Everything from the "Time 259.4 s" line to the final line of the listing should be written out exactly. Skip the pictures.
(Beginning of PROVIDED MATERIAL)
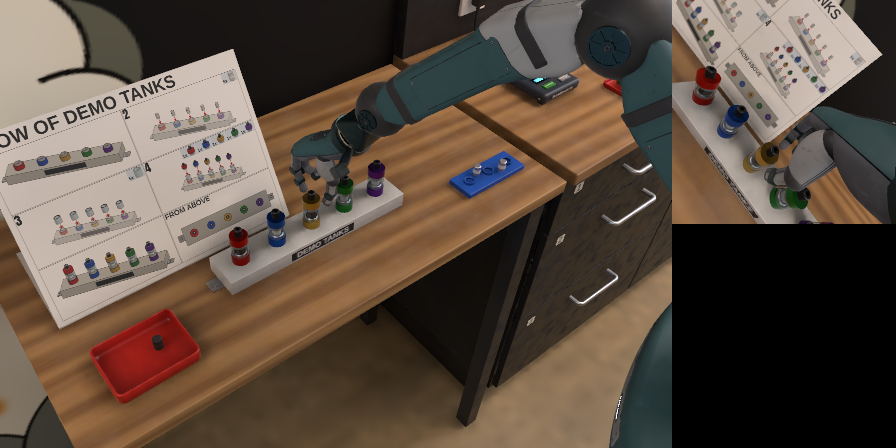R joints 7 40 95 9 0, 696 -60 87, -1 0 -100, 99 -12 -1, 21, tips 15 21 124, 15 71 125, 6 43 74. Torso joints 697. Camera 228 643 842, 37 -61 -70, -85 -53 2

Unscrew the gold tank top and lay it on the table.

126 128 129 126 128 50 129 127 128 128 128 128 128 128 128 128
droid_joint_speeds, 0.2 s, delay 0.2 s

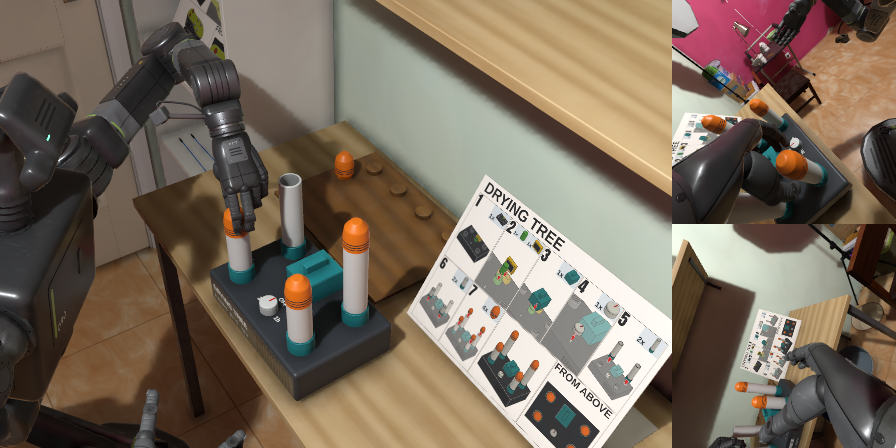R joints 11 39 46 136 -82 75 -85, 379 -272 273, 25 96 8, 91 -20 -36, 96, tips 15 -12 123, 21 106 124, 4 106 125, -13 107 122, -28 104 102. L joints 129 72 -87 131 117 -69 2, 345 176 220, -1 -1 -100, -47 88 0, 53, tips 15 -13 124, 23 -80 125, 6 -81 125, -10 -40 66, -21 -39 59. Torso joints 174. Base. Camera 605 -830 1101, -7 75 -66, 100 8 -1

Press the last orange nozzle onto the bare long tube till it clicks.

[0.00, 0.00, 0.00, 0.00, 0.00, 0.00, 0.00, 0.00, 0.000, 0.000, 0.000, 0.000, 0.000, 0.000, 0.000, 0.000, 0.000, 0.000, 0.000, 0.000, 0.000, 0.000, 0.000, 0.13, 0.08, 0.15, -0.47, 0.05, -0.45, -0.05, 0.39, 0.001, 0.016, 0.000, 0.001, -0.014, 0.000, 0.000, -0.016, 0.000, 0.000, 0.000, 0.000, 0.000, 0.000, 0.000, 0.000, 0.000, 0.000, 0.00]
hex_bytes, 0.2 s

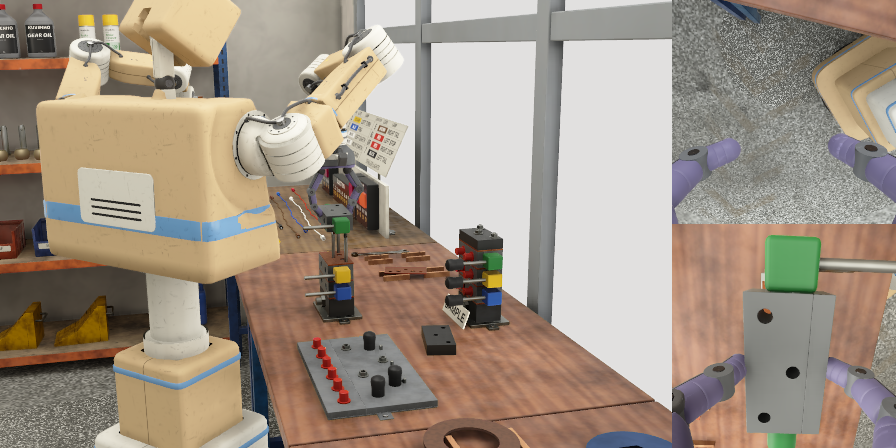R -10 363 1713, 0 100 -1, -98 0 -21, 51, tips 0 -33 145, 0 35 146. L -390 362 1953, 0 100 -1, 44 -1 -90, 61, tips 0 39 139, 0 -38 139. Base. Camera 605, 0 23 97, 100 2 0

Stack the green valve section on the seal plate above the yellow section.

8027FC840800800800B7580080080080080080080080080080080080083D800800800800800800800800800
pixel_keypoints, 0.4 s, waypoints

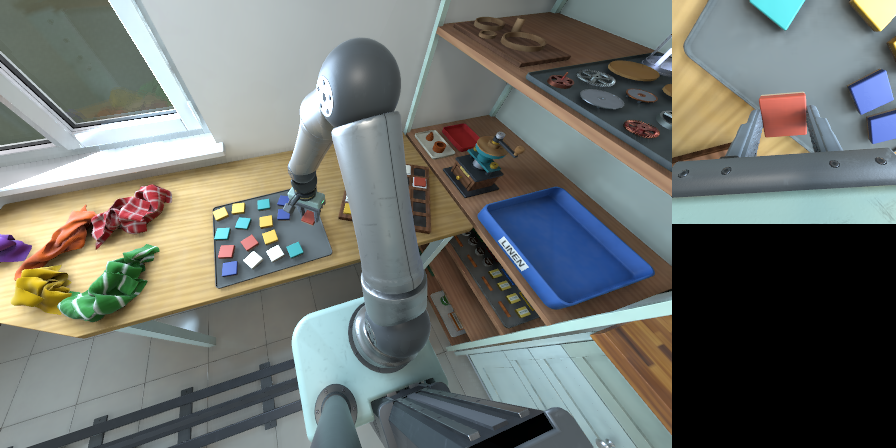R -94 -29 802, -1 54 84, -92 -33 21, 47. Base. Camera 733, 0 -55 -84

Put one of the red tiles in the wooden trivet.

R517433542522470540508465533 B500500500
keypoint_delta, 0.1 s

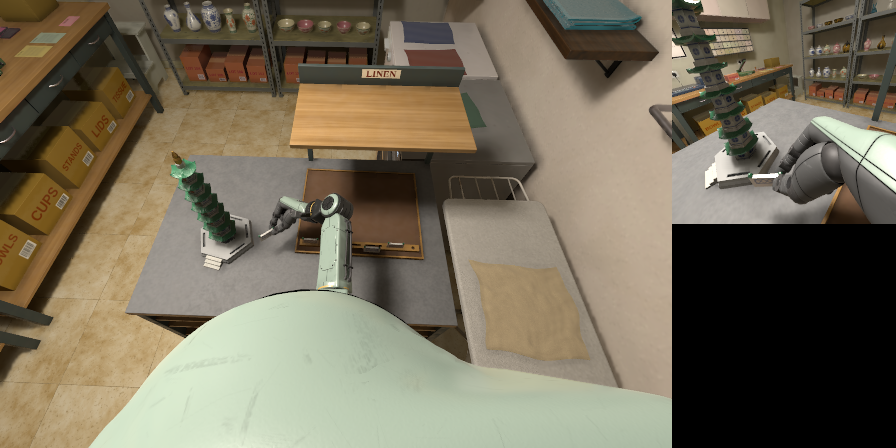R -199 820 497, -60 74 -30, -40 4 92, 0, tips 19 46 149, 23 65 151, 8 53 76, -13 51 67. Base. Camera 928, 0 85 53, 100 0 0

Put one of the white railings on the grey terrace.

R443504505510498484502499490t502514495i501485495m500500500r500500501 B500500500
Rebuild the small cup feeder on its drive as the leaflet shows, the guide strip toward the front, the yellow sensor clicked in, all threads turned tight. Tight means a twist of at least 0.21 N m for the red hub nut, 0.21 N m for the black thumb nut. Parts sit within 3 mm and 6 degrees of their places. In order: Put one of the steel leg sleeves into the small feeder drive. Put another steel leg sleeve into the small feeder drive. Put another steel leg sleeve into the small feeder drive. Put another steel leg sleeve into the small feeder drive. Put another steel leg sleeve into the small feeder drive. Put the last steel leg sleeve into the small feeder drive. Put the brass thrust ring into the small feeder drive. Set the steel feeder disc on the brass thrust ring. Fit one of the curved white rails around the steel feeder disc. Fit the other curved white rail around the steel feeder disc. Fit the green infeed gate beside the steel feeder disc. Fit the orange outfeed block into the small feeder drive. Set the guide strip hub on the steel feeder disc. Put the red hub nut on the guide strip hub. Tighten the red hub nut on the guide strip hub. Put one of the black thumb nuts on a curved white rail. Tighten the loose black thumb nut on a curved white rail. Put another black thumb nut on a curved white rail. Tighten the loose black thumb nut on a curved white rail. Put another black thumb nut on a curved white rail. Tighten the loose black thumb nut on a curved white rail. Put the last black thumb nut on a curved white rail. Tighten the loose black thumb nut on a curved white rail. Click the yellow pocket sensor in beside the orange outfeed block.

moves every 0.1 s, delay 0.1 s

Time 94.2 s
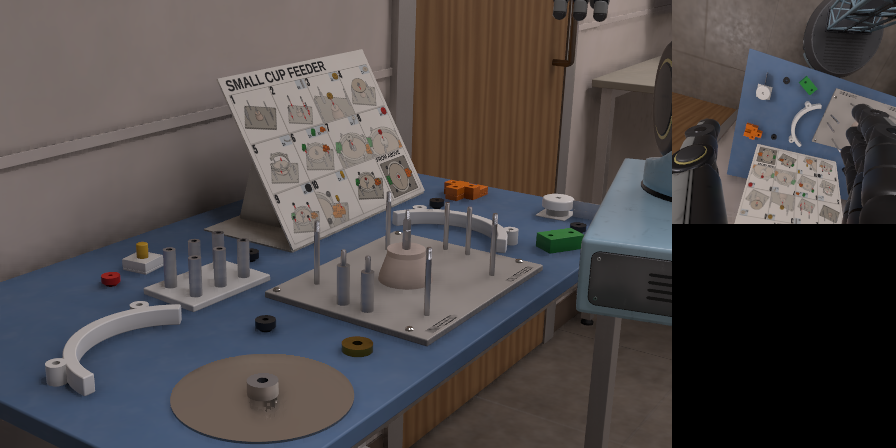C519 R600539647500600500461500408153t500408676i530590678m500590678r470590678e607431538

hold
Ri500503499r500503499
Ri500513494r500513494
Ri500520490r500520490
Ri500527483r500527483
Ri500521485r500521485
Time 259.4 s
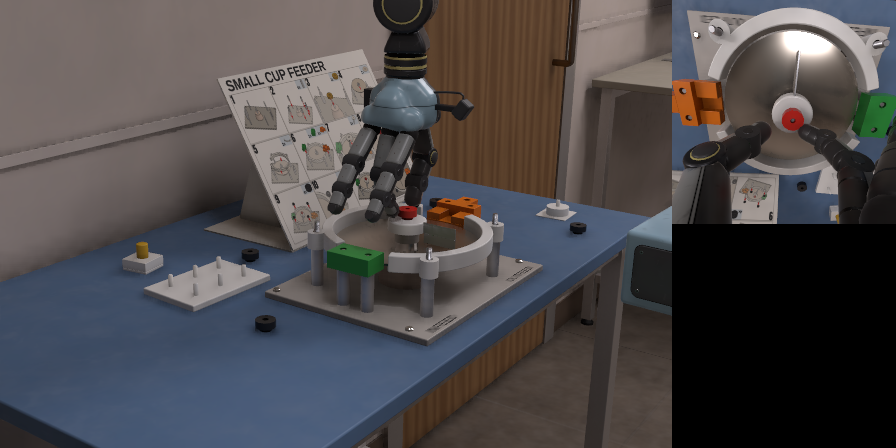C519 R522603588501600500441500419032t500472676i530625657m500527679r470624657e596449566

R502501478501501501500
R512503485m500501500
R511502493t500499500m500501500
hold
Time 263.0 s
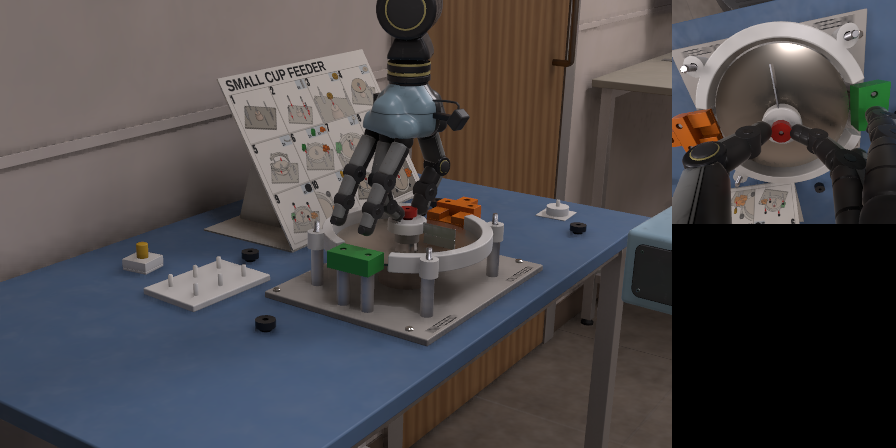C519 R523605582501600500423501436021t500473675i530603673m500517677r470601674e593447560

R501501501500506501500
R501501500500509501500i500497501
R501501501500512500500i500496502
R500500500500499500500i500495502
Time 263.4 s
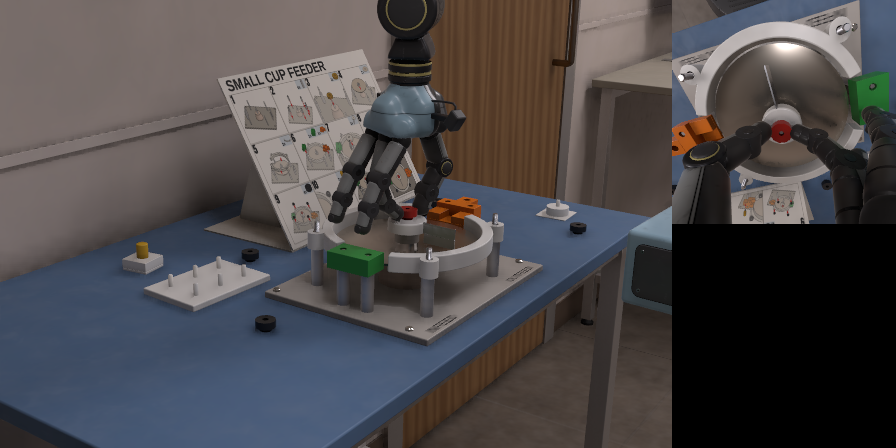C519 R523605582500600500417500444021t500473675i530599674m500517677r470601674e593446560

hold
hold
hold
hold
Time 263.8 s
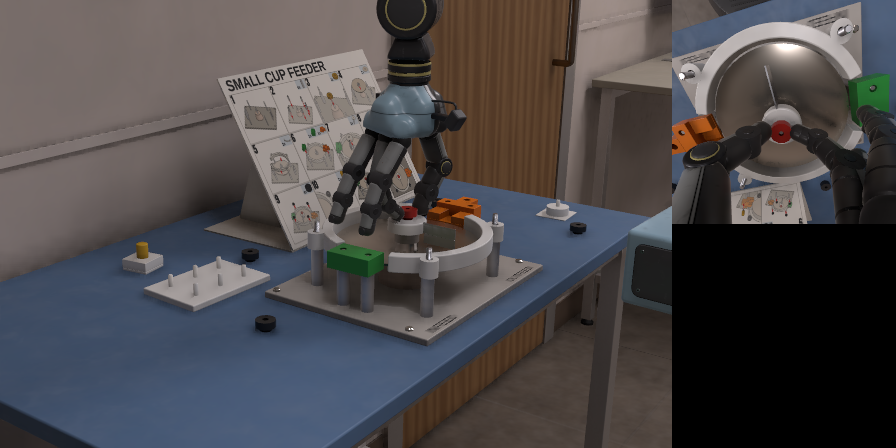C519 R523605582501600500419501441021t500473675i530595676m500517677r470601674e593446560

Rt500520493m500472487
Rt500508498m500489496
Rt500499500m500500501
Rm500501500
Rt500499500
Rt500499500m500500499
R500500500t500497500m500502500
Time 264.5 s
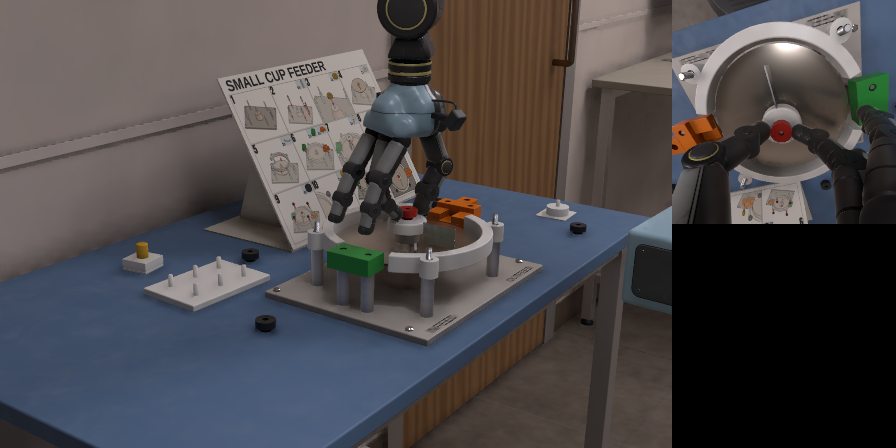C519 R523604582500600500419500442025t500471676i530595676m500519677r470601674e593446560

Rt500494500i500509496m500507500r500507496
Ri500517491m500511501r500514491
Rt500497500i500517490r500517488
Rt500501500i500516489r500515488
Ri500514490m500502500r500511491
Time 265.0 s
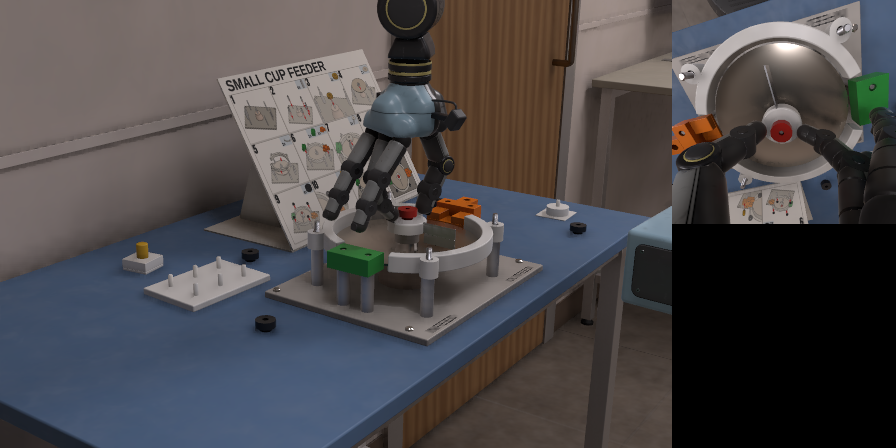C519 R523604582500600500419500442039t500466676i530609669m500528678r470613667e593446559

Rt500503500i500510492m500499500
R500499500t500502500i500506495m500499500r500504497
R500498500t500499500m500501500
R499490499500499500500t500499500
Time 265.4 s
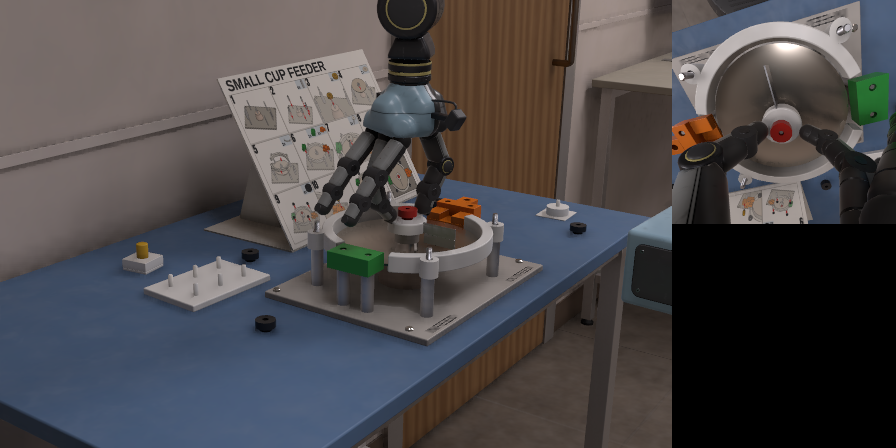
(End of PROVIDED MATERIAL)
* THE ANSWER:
Time 259.4 s
C519 R522603588501600500441500419032t500472676i530625657m500527679r470624657e596449566

R502501478501501501500
R512503485m500501500
R511502493t500499500m500501500
hold
Time 263.0 s
C519 R523605582501600500423501436021t500473675i530603673m500517677r470601674e593447560

R501501501500506501500
R501501500500509501500i500497501
R501501501500512500500i500496502
R500500500500499500500i500495502
Time 263.4 s
C519 R523605582500600500417500444021t500473675i530599674m500517677r470601674e593446560

hold
hold
hold
hold
Time 263.8 s
C519 R523605582501600500419501441021t500473675i530595676m500517677r470601674e593446560

Rt500520493m500472487
Rt500508498m500489496
Rt500499500m500500501
Rm500501500
Rt500499500
Rt500499500m500500499
R500500500t500497500m500502500
Time 264.5 s
C519 R523604582500600500419500442025t500471676i530595676m500519677r470601674e593446560

Rt500494500i500509496m500507500r500507496
Ri500517491m500511501r500514491
Rt500497500i500517490r500517488
Rt500501500i500516489r500515488
Ri500514490m500502500r500511491
Time 265.0 s
C519 R523604582500600500419500442039t500466676i530609669m500528678r470613667e593446559

Rt500503500i500510492m500499500
R500499500t500502500i500506495m500499500r500504497
R500498500t500499500m500501500
R499490499500499500500t500499500
Time 265.4 s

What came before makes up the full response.